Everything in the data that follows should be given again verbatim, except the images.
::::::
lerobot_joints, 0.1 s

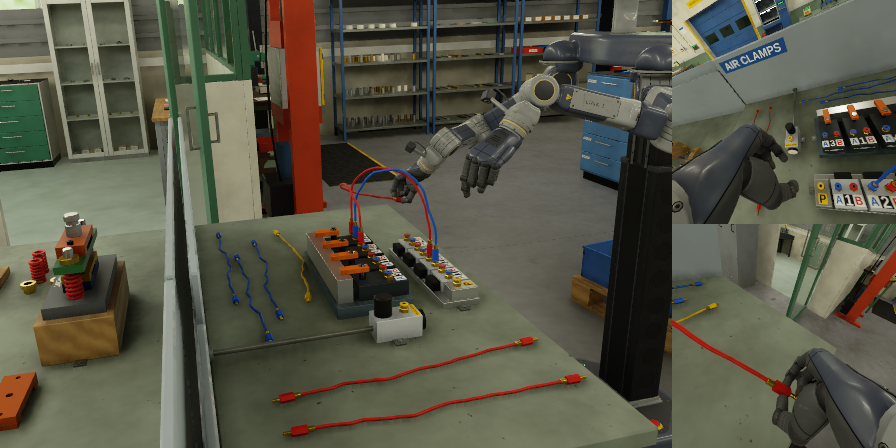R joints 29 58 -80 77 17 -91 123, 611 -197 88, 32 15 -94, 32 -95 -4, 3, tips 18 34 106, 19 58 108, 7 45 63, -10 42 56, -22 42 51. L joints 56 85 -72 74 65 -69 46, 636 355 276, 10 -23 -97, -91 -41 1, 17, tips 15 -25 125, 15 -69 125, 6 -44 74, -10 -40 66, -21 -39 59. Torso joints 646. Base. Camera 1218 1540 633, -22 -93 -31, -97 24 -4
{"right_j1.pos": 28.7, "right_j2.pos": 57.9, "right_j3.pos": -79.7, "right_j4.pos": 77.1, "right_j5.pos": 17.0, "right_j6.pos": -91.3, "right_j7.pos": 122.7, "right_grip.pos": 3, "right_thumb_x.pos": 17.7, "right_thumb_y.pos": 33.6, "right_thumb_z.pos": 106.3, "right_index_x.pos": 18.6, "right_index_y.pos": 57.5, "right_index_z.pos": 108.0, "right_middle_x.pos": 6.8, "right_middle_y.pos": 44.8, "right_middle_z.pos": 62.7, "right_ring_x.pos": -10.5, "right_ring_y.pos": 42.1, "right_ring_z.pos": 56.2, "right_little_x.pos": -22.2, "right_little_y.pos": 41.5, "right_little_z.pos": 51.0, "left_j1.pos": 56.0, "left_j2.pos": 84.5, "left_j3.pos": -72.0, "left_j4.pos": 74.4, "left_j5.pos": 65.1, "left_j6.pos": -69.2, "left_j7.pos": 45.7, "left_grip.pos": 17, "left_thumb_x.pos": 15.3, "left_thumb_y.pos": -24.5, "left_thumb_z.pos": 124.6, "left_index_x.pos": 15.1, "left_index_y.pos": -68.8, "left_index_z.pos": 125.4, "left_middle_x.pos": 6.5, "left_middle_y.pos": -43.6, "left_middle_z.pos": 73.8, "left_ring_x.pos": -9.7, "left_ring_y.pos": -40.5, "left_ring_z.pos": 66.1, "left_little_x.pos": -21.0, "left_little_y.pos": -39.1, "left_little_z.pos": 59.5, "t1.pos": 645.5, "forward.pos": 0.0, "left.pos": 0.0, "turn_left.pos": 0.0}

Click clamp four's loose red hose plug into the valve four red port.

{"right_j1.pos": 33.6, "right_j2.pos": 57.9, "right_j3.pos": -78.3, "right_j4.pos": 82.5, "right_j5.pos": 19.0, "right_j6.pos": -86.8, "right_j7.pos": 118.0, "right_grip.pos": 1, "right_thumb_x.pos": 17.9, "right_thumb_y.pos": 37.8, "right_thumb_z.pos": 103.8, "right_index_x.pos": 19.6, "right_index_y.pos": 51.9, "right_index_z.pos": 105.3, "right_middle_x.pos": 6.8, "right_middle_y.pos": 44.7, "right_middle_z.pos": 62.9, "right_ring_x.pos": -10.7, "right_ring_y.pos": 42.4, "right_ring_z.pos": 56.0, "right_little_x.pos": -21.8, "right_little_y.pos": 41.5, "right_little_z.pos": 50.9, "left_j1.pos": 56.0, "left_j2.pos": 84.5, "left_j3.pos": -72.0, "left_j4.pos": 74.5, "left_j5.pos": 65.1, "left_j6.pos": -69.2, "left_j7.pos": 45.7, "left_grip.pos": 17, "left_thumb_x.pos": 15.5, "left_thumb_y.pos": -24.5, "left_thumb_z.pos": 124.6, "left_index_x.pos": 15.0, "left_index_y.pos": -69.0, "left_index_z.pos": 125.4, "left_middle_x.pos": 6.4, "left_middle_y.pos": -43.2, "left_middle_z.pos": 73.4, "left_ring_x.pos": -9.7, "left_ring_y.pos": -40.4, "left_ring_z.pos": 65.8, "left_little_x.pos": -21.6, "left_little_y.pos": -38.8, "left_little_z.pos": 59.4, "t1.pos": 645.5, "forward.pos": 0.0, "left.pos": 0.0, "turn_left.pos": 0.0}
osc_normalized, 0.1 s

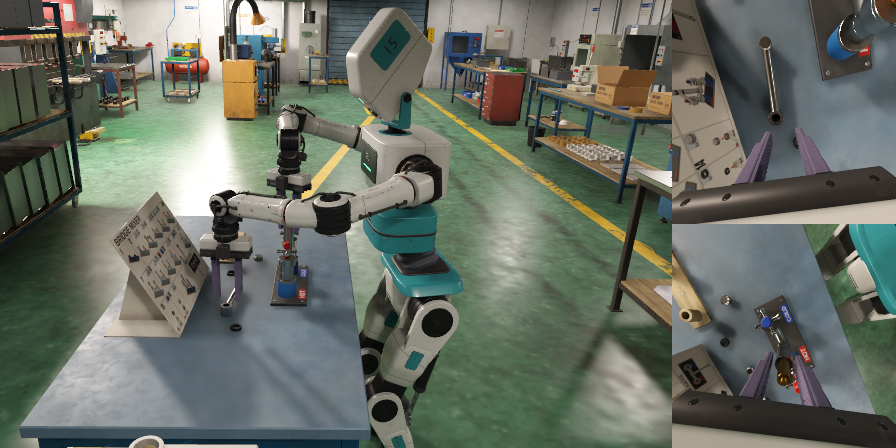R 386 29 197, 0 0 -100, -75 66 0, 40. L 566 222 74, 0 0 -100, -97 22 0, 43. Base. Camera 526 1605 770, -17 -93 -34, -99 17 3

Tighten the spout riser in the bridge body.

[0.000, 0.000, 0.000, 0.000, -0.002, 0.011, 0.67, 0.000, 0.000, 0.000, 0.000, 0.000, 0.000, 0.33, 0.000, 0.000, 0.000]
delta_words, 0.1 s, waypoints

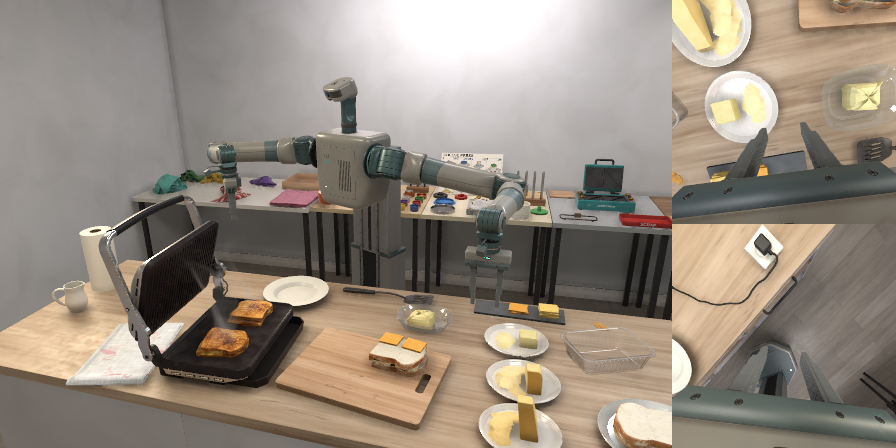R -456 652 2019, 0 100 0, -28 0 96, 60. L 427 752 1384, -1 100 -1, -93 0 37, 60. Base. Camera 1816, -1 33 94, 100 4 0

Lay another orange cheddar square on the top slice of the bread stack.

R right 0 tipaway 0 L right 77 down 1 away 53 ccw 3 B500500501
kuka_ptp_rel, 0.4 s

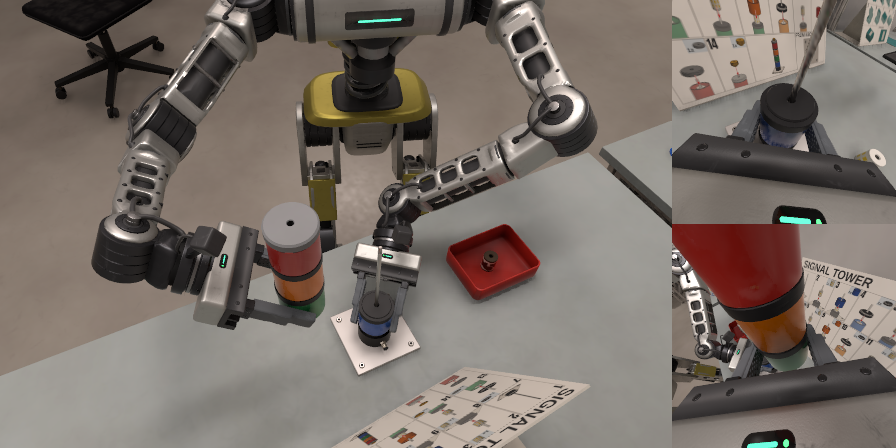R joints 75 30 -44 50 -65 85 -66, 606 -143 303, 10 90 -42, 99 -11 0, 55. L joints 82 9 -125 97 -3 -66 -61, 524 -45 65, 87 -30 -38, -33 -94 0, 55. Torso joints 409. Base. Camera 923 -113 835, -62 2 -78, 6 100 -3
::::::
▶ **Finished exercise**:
lerobot_joints, 0.1 s

R joints 29 58 -80 77 17 -91 123, 611 -197 88, 32 15 -94, 32 -95 -4, 3, tips 18 34 106, 19 58 108, 7 45 63, -10 42 56, -22 42 51. L joints 56 85 -72 74 65 -69 46, 636 355 276, 10 -23 -97, -91 -41 1, 17, tips 15 -25 125, 15 -69 125, 6 -44 74, -10 -40 66, -21 -39 59. Torso joints 646. Base. Camera 1218 1540 633, -22 -93 -31, -97 24 -4
{"right_j1.pos": 28.7, "right_j2.pos": 57.9, "right_j3.pos": -79.7, "right_j4.pos": 77.1, "right_j5.pos": 17.0, "right_j6.pos": -91.3, "right_j7.pos": 122.7, "right_grip.pos": 3, "right_thumb_x.pos": 17.7, "right_thumb_y.pos": 33.6, "right_thumb_z.pos": 106.3, "right_index_x.pos": 18.6, "right_index_y.pos": 57.5, "right_index_z.pos": 108.0, "right_middle_x.pos": 6.8, "right_middle_y.pos": 44.8, "right_middle_z.pos": 62.7, "right_ring_x.pos": -10.5, "right_ring_y.pos": 42.1, "right_ring_z.pos": 56.2, "right_little_x.pos": -22.2, "right_little_y.pos": 41.5, "right_little_z.pos": 51.0, "left_j1.pos": 56.0, "left_j2.pos": 84.5, "left_j3.pos": -72.0, "left_j4.pos": 74.4, "left_j5.pos": 65.1, "left_j6.pos": -69.2, "left_j7.pos": 45.7, "left_grip.pos": 17, "left_thumb_x.pos": 15.3, "left_thumb_y.pos": -24.5, "left_thumb_z.pos": 124.6, "left_index_x.pos": 15.1, "left_index_y.pos": -68.8, "left_index_z.pos": 125.4, "left_middle_x.pos": 6.5, "left_middle_y.pos": -43.6, "left_middle_z.pos": 73.8, "left_ring_x.pos": -9.7, "left_ring_y.pos": -40.5, "left_ring_z.pos": 66.1, "left_little_x.pos": -21.0, "left_little_y.pos": -39.1, "left_little_z.pos": 59.5, "t1.pos": 645.5, "forward.pos": 0.0, "left.pos": 0.0, "turn_left.pos": 0.0}

Click clamp four's loose red hose plug into the valve four red port.

{"right_j1.pos": 33.6, "right_j2.pos": 57.9, "right_j3.pos": -78.3, "right_j4.pos": 82.5, "right_j5.pos": 19.0, "right_j6.pos": -86.8, "right_j7.pos": 118.0, "right_grip.pos": 1, "right_thumb_x.pos": 17.9, "right_thumb_y.pos": 37.8, "right_thumb_z.pos": 103.8, "right_index_x.pos": 19.6, "right_index_y.pos": 51.9, "right_index_z.pos": 105.3, "right_middle_x.pos": 6.8, "right_middle_y.pos": 44.7, "right_middle_z.pos": 62.9, "right_ring_x.pos": -10.7, "right_ring_y.pos": 42.4, "right_ring_z.pos": 56.0, "right_little_x.pos": -21.8, "right_little_y.pos": 41.5, "right_little_z.pos": 50.9, "left_j1.pos": 56.0, "left_j2.pos": 84.5, "left_j3.pos": -72.0, "left_j4.pos": 74.5, "left_j5.pos": 65.1, "left_j6.pos": -69.2, "left_j7.pos": 45.7, "left_grip.pos": 17, "left_thumb_x.pos": 15.5, "left_thumb_y.pos": -24.5, "left_thumb_z.pos": 124.6, "left_index_x.pos": 15.0, "left_index_y.pos": -69.0, "left_index_z.pos": 125.4, "left_middle_x.pos": 6.4, "left_middle_y.pos": -43.2, "left_middle_z.pos": 73.4, "left_ring_x.pos": -9.7, "left_ring_y.pos": -40.4, "left_ring_z.pos": 65.8, "left_little_x.pos": -21.6, "left_little_y.pos": -38.8, "left_little_z.pos": 59.4, "t1.pos": 645.5, "forward.pos": 0.0, "left.pos": 0.0, "turn_left.pos": 0.0}
osc_normalized, 0.1 s

R 386 29 197, 0 0 -100, -75 66 0, 40. L 566 222 74, 0 0 -100, -97 22 0, 43. Base. Camera 526 1605 770, -17 -93 -34, -99 17 3

Tighten the spout riser in the bridge body.

[0.000, 0.000, 0.000, 0.000, -0.002, 0.011, 0.67, 0.000, 0.000, 0.000, 0.000, 0.000, 0.000, 0.33, 0.000, 0.000, 0.000]
delta_words, 0.1 s, waypoints

R -456 652 2019, 0 100 0, -28 0 96, 60. L 427 752 1384, -1 100 -1, -93 0 37, 60. Base. Camera 1816, -1 33 94, 100 4 0

Lay another orange cheddar square on the top slice of the bread stack.

R right 0 tipaway 0 L right 77 down 1 away 53 ccw 3 B500500501
kuka_ptp_rel, 0.4 s

R joints 75 30 -44 50 -65 85 -66, 606 -143 303, 10 90 -42, 99 -11 0, 55. L joints 82 9 -125 97 -3 -66 -61, 524 -45 65, 87 -30 -38, -33 -94 0, 55. Torso joints 409. Base. Camera 923 -113 835, -62 2 -78, 6 100 -3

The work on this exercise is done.